Chronologie des événements
Chronologie 2014-2024 : [REDACTED] – plus de 10 000 clés volées – du lancement du site aux premières victimes, jusqu’à l’identification de l’exploitant
Enregistré via IANA #1479 avec un Période d'enregistrement de 15 ans (2016-2031). Se présente comme un portefeuille web Monero gratuit et open source.
mai 2018
Organisation GitHub créée
L'organisation GitHub [REDACTED] a été créée le 2018-05-10 par nathroy (ID : 39167759). Code public publié dans le cadre d'une opération de façade visant à donner une image de transparence.
2018
Interdit et code gelé
Opérateur chez WiseSolution banni de r/Monero pour du spam promotionnel. Dernière modification sur GitHub à cette période. Les rapports d'incident des victimes commencent à être supprimés (les tickets n° 1 à n° 12 ont disparu).
2018 – 2024
6 ans de silence
Le dépôt public a été gelé. Le code de production s'écarte complètement de celui d'origine, avec du JavaScript obfusqué, des paramètres non documentés et des points de terminaison contenant des portes dérobées. Les témoignages des victimes s'accumulent sur Trustpilot et Reddit.
L'analyse du trafic réseau révèle que session_key exfiltration. La désobfuscation du code JavaScript le confirme raw_tx = 0 détournement de transaction. Preuves publiées sur GitHub Issues #35 & #36.
février 2026
Rapport publié — Domaine toujours actif
Le rapport technique complet a été publié. [REDACTED] reste en ligne. Le nom de domaine a été payé via 2031. DDoS-Guard assure une résistance aux attaques visant à mettre le site hors service.
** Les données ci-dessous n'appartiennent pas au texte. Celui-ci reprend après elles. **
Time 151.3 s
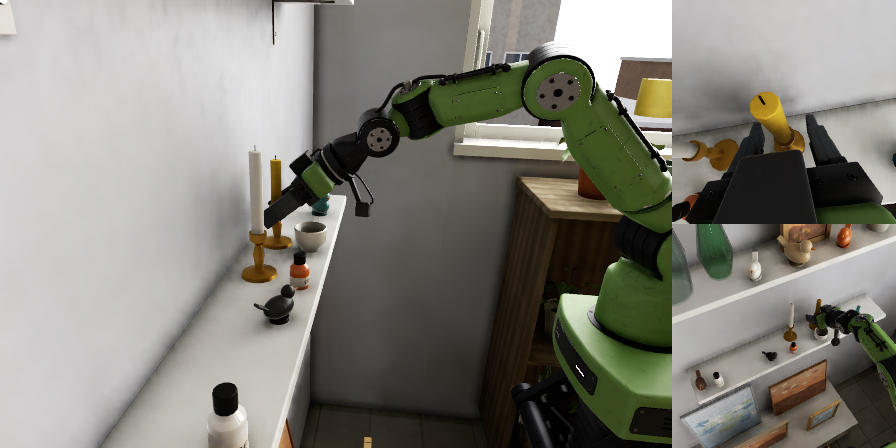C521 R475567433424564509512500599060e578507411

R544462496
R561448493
Ensemble des éléments de preuve et des documents sources
Chaque affirmation contenue dans cet article s'appuie sur des preuves vérifiables par tout un chacun. Téléchargez les rapports. Vérifiez le code. Examinez vous-même les captures réseau.
Ne saisissez jamais vos clés privées sur un portefeuille en ligne, quel qu'il soit. Point final. Utilisez des logiciels certifiés et audités qui s'exécutent localement sur votre appareil.
Monerujo (Android) — Logiciel libre compatible avec Tor Portefeuille Cake (iOS/Android) — Prise en charge de plusieurs cryptomonnaies, bien entretenu
La règle d'or de la cryptomonnaie
Ne saisissez jamais votre phrase de récupération, vos clés privées ou vos clés de consultation sur n'importe quel site web. Les portefeuilles fiables fonctionnent en local : ils n'ont jamais besoin d'envoyer vos clés à un serveur. Si un portefeuille en ligne vous demande vos clés privées, il s'agit d'une arnaque. Pour une sécurité maximale, utilisez un portefeuille matériel ([REDACTED], [REDACTED]) avec le logiciel officiel de Monero.
Protéger la communauté
[REDACTED] vole du Monero depuis 10 ans. Les preuves sont publiques. L'exploitant a été identifié. Partagez cette enquête. Signalez ce domaine. Aidez-nous à le faire fermer.